Avatar Avatar

The rapid growth of distributed work introduced new levels of complexity within the network, increasing the demands on Cisco IT to ensure secure, seamless, and consistent experiences for employees, no matter where they work. Harnessing the AI and automation capabilities within Cisco Catalyst Center, Cisco IT was able to transform its approach to network management — resulting in a 97% reduction in code vulnerabilities, a reduced software upgrade time by 59%, improved job satisfaction for engineers, and more.

 

Network quality is a complex, end-to-end problem. Traditional network monitoring focuses on device health but has historically fallen short in answering the age-old question: “How well is the wireless network really performing for the end user?”

Additionally, engineers often spend valuable time completing manual, repetitive, and tedious tasks (software upgrades, maintenance, and device configuration) that leave little room for proactive troubleshooting or innovation.

 These toil actions can hinder the ability to monitor and scale effectively but can also open the network up to human error, security, and compliance issues.

Within Cisco IT, we manage more than 200,000+ devices spanning both in-office and remote environments, a vast undertaking which has historically forced us to take a reactive approach to network management. For our Hybrid Network Access (HNA) Team, with fewer than 100 engineers managing 40,000 devices, developing automation for repetitive tasks was essential.

For instance, in the past, tasks like software upgrades and compliance checks were manual, time-consuming processes requiring engineers to individually access each device and execute commands one-by-one. These slow processes frustrated engineers and led to increased exposure to security vulnerabilities through inconsistent configurations or human error in the network.

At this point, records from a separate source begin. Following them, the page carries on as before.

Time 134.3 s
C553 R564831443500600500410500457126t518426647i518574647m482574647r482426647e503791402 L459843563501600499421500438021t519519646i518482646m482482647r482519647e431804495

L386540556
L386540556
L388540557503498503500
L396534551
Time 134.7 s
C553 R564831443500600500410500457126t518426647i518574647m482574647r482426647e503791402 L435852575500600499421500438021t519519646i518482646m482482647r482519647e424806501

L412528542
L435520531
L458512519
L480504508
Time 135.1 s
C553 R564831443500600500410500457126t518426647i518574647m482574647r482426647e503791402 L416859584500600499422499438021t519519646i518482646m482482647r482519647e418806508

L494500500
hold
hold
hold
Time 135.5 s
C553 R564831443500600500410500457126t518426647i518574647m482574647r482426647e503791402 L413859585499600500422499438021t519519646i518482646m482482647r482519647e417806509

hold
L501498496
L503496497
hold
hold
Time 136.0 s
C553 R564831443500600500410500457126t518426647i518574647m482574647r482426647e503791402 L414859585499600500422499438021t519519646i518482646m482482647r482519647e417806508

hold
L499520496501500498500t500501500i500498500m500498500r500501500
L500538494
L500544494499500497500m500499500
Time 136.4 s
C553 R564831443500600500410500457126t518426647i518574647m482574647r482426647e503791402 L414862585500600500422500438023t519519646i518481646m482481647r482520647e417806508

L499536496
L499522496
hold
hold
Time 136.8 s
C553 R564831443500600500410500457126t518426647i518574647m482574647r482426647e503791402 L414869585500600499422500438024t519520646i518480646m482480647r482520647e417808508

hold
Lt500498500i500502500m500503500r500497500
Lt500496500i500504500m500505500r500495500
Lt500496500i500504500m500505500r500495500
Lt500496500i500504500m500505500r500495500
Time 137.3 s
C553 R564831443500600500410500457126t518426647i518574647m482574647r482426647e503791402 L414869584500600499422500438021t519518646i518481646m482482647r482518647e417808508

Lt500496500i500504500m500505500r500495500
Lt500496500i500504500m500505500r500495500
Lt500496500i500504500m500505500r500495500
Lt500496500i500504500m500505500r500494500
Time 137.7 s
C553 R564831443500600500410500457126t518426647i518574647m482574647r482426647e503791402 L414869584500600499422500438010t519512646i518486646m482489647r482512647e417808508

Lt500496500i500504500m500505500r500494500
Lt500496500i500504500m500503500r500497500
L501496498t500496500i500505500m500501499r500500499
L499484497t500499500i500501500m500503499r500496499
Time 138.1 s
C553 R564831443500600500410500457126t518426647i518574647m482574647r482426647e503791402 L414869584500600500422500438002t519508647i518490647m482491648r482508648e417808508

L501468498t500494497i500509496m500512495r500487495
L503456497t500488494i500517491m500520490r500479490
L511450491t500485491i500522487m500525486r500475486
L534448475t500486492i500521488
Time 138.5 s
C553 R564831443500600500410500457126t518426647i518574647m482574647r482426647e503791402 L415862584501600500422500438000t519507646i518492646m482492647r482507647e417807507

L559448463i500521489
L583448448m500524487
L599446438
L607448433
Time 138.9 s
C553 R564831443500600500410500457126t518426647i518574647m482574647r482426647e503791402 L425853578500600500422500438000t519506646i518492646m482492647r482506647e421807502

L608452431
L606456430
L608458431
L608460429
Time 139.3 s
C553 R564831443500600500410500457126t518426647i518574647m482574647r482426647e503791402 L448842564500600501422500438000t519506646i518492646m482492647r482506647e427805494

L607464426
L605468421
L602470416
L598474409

Recognizing the growing inadequacy of this approach, our engineers looked for ways to streamline operations with Cisco’s own technology.

Turning to automation to simplify the IT experience

A few years prior, our team deployed the Cisco Catalyst Center controller as part of a multi-site initiative to better manage and maintain our campus and branch networks – using Simple Network Management Protocol (SNMP) and other methods to access devices and manage events and telemetry.

With the native automation capabilities in Catalyst Center, we were initially able to develop automated systems to remove the stress around routine tasks including:

  • Software Image Management: A 59% faster software upgrade time and a 97% reduction in code vulnerabilities on Cisco Catalyst 9000 products were achieved as we implemented an automated system leveraging Catalyst Center APIs — ensuring system health by efficiently scheduling and activating upgrades.
  • Software Conformance: With Catalyst Center automation, we have central visibility that allows us to assure correct versions of software, timely security patches, and standardized device configurations for consistent performance and improved security.
  • Cisco Network Plug and Play (PNP): We developed templates for fast, standardized device configuration — ensuring best practice compliance, eliminating staging, and reducing operational expenditures — which recently allowed us to fully provision our new downtown Austin office in under 10 minutes.

Automation not only saved time but also reduced errors caused by manual tasks and enhanced security through consistent configurations.

To infinity and beyond — automation efficiency

The benefits of automation were undeniable, but we wanted to go even further to unlock true intelligence within the network. We found that it all started by tapping into the power of network data and AI.

Over the last 20 years, Cisco has deployed more than 50 million networks, allowing us to create a large, powerful data platform. Devices on the network act as “sensors” and generate enormous amounts of data. However, the sheer volume of data could be overwhelming, making it hard for help desks and engineers to use it to troubleshoot and resolve cases for end users. We knew advanced analysis of this data would uncover critical insights into the state and performance of the network.

The immense potential of historical and real-time data collected through Catalyst Center was clear, and we realized harnessing it would be the foundation for a complete NetOps transformation.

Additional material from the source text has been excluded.